Many erstwhile moderates are now flocking to Bolsonaro as the surest bet against the center-left Workers' Party, which had, in the past, won four presidential elections in a row before a dubious 2016 impeachment removed President Dilma Rousseff from office.
Supporters of U.S. President Donald Trump have grown accustomed to the challenge now put to the less openly extreme Bolsonaro acolytes, namely of how to explain their allegiance to a man who consistently says hurtful or reckless things. Their solution is to dismiss their candidate's most inflammatory proclamations as unserious, loose talk.
Yet there is reason for concern that Bolsonaro's rhetorical violence will not stop at the level of discourse. The presidency in Brazil is, in many ways, a more powerful executive position than in the U.S. Bolsonaro will have to contend with Congress, but Brazil's national legislature is an overwhelmingly conservative body. It may curb some of Bolsonaro's most radical impulses, but it is certain to let more than a few measures through.

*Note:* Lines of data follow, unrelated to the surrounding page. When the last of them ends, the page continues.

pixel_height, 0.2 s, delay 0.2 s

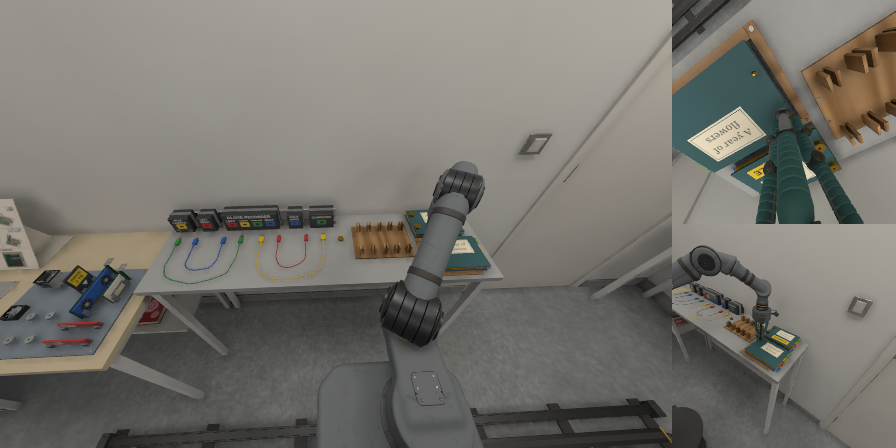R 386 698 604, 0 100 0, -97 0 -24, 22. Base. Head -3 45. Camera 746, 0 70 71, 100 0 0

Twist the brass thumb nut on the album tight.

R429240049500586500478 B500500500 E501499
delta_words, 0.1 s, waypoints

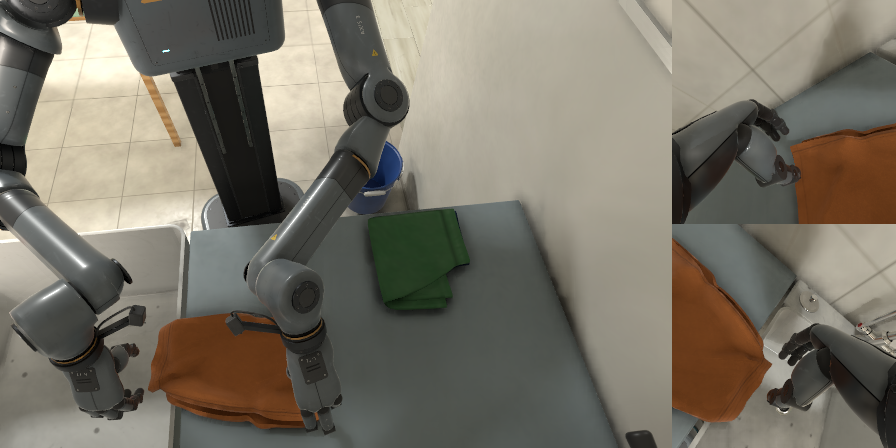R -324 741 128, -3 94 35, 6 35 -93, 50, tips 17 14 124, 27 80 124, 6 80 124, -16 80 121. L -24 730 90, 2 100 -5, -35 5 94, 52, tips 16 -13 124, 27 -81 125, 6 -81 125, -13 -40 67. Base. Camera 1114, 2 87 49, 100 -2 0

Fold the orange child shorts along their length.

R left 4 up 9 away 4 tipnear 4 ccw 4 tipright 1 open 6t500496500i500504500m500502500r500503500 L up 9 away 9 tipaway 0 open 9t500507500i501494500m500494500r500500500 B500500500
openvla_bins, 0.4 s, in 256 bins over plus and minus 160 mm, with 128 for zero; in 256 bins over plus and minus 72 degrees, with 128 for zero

Therein lies the danger: there is latent hostility in many quarters of Brazilian society to minorities, be they religious, sexual, or racial. Even if only 10 percent of what Bolsonaro has promised comes to pass, it will have a devastating impact on the meager advances of recent decades and will likely have a cascading effect on citizens’ everyday lives.

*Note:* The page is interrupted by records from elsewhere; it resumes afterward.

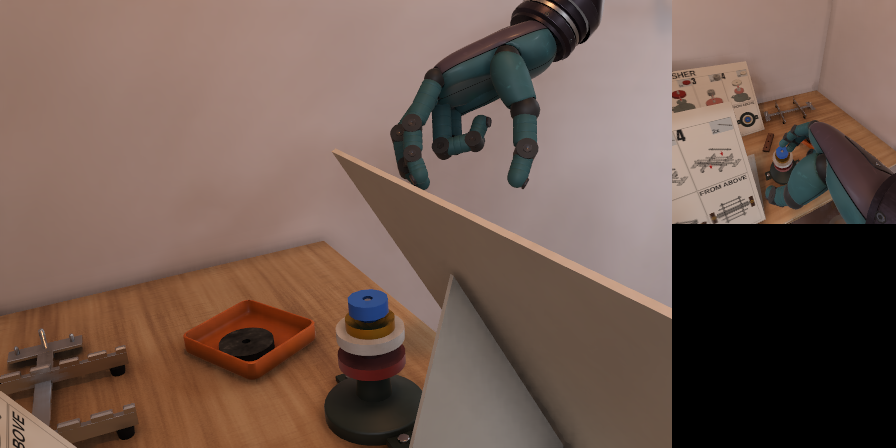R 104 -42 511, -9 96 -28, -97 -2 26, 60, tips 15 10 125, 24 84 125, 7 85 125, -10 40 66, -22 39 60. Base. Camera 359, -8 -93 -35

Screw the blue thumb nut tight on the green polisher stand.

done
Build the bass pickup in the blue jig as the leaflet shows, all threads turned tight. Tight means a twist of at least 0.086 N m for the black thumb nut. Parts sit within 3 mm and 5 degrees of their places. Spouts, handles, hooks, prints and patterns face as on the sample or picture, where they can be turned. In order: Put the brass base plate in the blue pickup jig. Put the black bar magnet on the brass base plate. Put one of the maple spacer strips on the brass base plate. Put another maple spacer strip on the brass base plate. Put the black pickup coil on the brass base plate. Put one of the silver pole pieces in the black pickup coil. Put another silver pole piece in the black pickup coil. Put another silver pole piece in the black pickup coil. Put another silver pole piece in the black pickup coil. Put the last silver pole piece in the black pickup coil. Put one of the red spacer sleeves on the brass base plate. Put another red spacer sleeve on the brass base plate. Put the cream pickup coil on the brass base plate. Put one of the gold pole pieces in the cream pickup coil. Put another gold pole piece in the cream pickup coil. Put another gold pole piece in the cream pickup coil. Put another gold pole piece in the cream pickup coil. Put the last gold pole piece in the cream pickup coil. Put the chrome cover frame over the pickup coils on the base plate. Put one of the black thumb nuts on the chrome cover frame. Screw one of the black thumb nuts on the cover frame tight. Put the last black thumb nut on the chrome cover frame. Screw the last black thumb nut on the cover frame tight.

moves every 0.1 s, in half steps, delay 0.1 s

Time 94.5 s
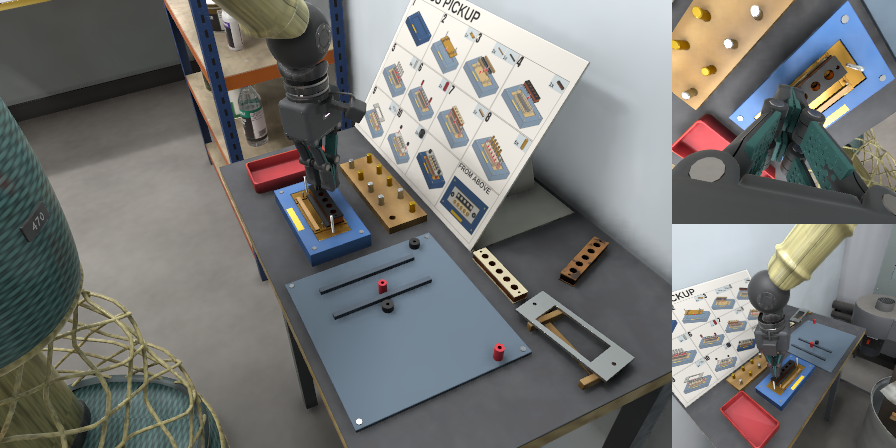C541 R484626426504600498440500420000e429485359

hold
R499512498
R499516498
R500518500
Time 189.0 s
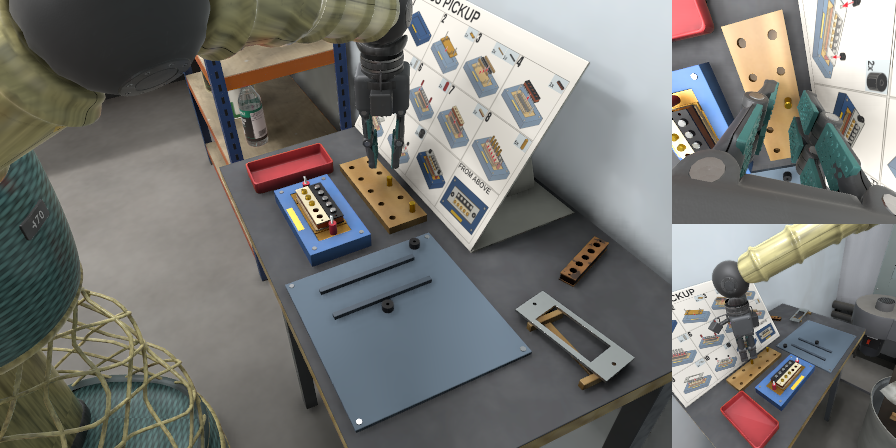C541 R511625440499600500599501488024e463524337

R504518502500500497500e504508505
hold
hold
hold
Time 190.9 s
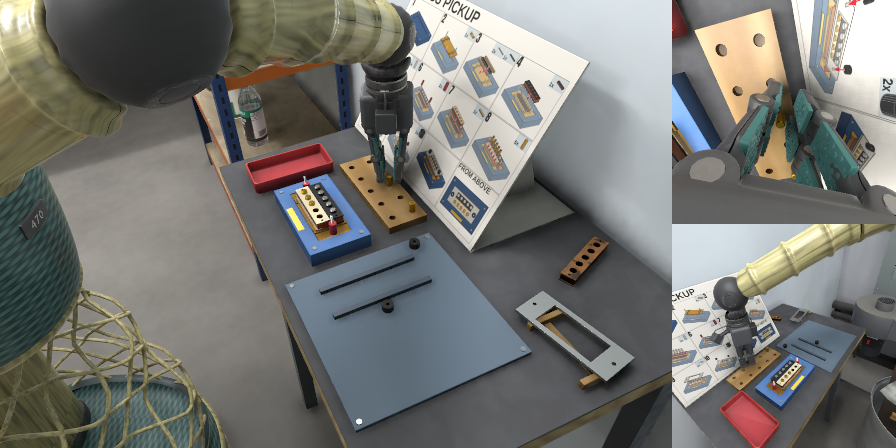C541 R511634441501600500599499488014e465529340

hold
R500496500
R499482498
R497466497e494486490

Recently, Bolsonaro supporters harassed a gay couple at a metro station in São Paulo. They warned the couple to be careful, that Bolsonaro was going to "kill queers." Bolsonaro's verbal attacks against institutions and the very idea of human rights are a palpable threat to marginalized groups in Brazilian society. Thus, partisan control of the presidency is not the only thing at stake in the election. Popular investment in the civic progressivism of the 1988 Constitution is on the ballot as well.
There is no doubt that the Constitution that turned thirty years old on October 5 is an imperfect and somewhat impracticable charter. It was born of a compromise between liberal actors and the most backward elements of Brazilian political culture. Even after the military had illegally seized and exercised power for over two decades, for example, the document left open a prominent role for the armed forces in national life.
Still, the Constitution is a potent symbol of the Brazilian state's commitment to do better than the regime that governed through intimidation and manipulation for 21 years. Bolsonaro negates that promise and denigrates those who take it seriously. To elect him is to invite an open challenge to the spirit of the 1988 Constitution and the slow, if woefully unsteady, progress since the return of democracy.
Andre Pagliarini is a visiting assistant professor of modern Latin American history at Brown University.